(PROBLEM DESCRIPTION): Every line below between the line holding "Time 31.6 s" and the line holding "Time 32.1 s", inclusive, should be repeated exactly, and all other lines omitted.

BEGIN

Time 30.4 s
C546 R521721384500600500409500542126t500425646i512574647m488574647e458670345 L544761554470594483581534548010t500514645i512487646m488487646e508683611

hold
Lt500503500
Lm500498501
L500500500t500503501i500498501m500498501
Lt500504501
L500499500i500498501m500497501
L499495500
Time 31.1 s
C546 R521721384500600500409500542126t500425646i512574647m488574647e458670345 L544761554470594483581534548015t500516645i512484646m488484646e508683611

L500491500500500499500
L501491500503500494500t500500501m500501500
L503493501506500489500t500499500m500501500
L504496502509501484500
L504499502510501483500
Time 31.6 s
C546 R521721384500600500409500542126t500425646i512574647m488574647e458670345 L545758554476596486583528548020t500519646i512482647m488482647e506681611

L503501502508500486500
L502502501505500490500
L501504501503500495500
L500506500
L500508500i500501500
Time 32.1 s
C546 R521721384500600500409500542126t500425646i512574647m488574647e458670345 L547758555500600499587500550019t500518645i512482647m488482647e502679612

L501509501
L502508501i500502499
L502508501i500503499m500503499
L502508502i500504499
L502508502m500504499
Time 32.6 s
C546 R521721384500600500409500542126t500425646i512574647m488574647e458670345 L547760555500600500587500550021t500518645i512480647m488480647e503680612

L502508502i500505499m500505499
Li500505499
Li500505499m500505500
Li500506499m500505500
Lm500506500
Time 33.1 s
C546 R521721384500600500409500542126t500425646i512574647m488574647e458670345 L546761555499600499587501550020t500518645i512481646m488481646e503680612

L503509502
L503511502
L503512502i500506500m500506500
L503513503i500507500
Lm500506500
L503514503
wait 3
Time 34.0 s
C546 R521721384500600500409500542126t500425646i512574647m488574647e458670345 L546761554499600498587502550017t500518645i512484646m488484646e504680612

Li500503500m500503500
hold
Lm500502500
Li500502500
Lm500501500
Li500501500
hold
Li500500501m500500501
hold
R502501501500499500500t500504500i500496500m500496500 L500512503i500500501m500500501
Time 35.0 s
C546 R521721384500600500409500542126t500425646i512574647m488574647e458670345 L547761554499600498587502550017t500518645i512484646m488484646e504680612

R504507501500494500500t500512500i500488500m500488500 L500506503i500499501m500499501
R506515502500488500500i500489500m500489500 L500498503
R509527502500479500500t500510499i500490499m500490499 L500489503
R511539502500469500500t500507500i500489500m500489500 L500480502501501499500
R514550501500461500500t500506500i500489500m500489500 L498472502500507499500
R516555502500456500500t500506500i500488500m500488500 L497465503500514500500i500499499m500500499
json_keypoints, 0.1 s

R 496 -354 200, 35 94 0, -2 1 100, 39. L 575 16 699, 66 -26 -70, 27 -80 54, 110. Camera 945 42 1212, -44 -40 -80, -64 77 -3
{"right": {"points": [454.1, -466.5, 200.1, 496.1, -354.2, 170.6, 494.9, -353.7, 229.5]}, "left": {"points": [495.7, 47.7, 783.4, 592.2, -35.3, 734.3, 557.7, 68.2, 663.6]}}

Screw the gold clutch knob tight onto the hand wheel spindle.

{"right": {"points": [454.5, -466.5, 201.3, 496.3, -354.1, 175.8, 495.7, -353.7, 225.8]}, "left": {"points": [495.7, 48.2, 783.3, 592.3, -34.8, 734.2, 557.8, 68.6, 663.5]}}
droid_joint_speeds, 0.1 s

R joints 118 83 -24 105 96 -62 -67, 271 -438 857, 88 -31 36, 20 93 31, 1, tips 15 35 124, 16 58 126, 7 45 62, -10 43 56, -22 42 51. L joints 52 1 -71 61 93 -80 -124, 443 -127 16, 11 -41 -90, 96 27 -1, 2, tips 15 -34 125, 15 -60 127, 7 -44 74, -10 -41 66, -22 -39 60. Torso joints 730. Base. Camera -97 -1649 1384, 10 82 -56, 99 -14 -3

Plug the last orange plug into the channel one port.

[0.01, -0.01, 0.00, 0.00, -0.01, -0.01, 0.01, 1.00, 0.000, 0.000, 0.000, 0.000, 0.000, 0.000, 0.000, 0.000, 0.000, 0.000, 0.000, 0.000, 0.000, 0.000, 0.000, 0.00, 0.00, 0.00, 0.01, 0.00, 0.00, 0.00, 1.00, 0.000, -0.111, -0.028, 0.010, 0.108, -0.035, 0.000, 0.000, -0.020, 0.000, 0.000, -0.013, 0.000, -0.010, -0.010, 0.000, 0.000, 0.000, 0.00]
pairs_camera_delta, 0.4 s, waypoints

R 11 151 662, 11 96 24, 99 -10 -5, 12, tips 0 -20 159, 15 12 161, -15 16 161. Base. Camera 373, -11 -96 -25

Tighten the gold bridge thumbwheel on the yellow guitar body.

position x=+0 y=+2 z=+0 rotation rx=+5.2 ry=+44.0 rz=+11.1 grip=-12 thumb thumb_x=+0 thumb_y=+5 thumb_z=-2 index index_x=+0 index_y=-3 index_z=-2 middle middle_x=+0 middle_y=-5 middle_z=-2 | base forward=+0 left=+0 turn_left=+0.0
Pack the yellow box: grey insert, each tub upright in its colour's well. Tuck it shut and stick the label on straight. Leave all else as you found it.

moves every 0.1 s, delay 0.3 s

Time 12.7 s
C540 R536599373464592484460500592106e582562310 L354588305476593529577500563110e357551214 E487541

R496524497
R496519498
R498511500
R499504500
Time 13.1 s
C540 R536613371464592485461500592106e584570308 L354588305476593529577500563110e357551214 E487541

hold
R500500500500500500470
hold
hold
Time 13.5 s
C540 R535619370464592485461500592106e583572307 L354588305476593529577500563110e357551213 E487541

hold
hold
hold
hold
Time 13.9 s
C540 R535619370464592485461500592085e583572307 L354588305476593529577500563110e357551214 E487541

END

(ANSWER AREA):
Time 31.6 s
C546 R521721384500600500409500542126t500425646i512574647m488574647e458670345 L545758554476596486583528548020t500519646i512482647m488482647e506681611

L503501502508500486500
L502502501505500490500
L501504501503500495500
L500506500
L500508500i500501500
Time 32.1 s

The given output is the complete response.